Das heißt, wer jetzt in Wohnraumarbeit ist, muss nichts veranlassen…
Herter: Unter der Bedingung, dass sie bis zum Ende der Laufzeit der vierten Dienstvereinbarung gewährt wurde, also bis zum 31.Oktober, wird sie automatisch bis zum Ende der neuen Dienstvereinbarung, also bis zum 31. März 2021, verlängert.
Leber: Das dürfte der Regelfall sein.
Wo haben Sie noch an der Verständlichkeit „geschraubt“?
Herter: Zum Beispiel bei den Meldepflichten. Und auch im Paragraph 6 – da haben wir weitere wichtige Gründe für die Arbeit im Home-Office aufgenommen.
Leber: Wir haben Fälle berücksichtigt, die in der Praxis immer wieder aufgetreten sind. Wenn zum Beispiel ein Kind morgens wegen einer Erkältung nicht in die Schule kann und es einer kurzfristigen Lösung bedarf, kann die Abteilung 3 – Personal auch ohne den Vorgesetzten eine vorläufige Regelung treffen, so dass die Beschäftigten wissen, woran sie sind. Teilweise wurde das schon so gehandhabt, aber beim Lesen der alten Dienstvereinbarung haben sich viele gefragt: Was mache ich, wenn es schnell gehen muss?
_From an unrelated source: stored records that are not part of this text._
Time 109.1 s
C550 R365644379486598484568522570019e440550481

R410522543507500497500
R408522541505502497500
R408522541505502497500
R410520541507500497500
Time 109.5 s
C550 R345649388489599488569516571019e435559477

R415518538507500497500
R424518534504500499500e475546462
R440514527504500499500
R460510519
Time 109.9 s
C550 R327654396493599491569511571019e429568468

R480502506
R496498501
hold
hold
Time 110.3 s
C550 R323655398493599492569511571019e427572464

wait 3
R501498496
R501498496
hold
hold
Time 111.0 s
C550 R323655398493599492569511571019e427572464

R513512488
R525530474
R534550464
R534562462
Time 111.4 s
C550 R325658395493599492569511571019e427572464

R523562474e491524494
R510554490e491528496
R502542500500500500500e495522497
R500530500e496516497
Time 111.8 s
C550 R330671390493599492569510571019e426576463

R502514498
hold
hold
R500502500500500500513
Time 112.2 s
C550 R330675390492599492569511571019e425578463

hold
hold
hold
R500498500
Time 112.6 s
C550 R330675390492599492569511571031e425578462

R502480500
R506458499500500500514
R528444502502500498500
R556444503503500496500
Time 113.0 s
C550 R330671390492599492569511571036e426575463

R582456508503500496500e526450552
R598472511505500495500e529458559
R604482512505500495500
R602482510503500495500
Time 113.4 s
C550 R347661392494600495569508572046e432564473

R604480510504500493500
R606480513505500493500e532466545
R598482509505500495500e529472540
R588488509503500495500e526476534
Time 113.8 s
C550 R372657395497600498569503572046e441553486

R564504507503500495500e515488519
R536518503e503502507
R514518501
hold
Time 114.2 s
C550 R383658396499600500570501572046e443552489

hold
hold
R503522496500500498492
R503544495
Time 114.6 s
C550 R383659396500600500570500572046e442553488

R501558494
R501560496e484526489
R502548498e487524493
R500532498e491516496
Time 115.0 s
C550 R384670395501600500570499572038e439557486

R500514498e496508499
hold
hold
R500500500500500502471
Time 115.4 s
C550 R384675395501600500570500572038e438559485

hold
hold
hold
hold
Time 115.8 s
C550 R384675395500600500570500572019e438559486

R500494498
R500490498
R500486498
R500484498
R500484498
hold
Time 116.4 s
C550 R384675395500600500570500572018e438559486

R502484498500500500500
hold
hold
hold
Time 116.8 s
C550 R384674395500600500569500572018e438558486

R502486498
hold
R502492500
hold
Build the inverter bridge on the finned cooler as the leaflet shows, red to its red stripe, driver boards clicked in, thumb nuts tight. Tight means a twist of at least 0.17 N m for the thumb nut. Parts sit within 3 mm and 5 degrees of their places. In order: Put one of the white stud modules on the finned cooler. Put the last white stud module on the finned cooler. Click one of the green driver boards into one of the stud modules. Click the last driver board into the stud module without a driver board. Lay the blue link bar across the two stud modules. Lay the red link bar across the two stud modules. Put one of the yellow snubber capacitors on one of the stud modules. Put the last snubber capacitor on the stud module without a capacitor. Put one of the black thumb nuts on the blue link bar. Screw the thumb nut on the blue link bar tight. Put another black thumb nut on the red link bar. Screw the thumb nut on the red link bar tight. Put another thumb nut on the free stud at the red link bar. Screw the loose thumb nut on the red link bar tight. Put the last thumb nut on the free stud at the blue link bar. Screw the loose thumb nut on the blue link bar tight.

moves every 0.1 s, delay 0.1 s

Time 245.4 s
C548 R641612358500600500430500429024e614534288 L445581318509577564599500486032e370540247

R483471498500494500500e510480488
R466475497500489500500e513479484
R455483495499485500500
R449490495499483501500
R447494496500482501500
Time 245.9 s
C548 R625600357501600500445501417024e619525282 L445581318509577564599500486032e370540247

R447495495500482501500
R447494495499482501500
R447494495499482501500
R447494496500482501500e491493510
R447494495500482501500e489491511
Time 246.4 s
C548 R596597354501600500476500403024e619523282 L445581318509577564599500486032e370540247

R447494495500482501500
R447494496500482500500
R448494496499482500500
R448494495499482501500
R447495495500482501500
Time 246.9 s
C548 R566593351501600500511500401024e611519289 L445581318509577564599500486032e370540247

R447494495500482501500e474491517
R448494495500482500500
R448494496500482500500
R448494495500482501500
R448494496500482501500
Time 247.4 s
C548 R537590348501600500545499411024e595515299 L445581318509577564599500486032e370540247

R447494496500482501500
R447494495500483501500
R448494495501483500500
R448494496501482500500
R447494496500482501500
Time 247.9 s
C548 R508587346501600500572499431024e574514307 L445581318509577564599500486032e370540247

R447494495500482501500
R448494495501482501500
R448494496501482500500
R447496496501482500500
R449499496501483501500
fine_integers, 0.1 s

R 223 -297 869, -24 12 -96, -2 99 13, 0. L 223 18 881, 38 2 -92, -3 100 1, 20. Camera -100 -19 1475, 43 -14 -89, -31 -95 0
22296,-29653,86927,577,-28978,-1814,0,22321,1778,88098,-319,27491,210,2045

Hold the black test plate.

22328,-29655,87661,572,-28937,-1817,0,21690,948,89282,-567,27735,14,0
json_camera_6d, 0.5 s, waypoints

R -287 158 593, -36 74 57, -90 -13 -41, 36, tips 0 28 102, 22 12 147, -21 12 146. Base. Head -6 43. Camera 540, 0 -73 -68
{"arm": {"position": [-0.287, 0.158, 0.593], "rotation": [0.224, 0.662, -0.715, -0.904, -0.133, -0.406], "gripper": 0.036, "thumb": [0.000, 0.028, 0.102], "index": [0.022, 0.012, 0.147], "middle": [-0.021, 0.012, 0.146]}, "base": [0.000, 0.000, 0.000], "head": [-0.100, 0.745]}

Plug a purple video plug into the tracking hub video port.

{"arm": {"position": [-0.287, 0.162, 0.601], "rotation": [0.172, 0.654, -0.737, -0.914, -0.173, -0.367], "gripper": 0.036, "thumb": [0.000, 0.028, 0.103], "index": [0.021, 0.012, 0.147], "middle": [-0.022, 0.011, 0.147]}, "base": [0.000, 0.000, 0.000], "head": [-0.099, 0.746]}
Wir haben übrigens auch eine Selbstverständlichkeit aufgenommen: die allgemeine Pandemiesituation bei den Gründen für Wohnraumarbeit. Die aktuellen äußeren Umstände – zum Beispiel die Situation des ÖPNV oder der Wohnort in einem besonders betroffenen Gebiet – spielen hier immer eine Rolle und müssen bei der Abwägung im Einzelfall berücksichtigt werden.
Letzte Frage: Es gibt eine Arbeitsgruppe, die sich mit einer Neufassung der Dienstvereinbarung zu Tele- und Heimarbeit von 2011 befasst. Hat man in den vergangenen Monaten etwas gelernt, was sich möglicherweise in Nach-Pandemie-Zeiten überführen lässt?
Leber: In der besonderen Situation der Pandemie hat die Wohnraumarbeit auch in Bereichen, wo wir sie für unmöglich gehalten haben, funktioniert. Man hat dabei aber auch die Grenzen der Funktionsfähigkeit gesehen. Diese Erfahrungen müssen wir auswerten und überlegen, wie man sie für den „Normalbetrieb nach Corona“ funktionsfähig ausgestalten kann. Dazu sind wir noch mitten in der Diskussion, gerade in der Verwaltung.
Herter: Für mich ist überraschend, in wie vielen Bereichen Wohnraumarbeit möglich ist. In der Vereinbarung von 2011 sind einschränkende Fristen – zum Beispiel für die Beantragung – genannt, die überprüft werden müssen. Schließlich ist es unter den Bedingungen von Corona gelungen, innerhalb von Tagen auf Wohnraumarbeit umzustellen. Das wird ein Ansatzpunkt sein.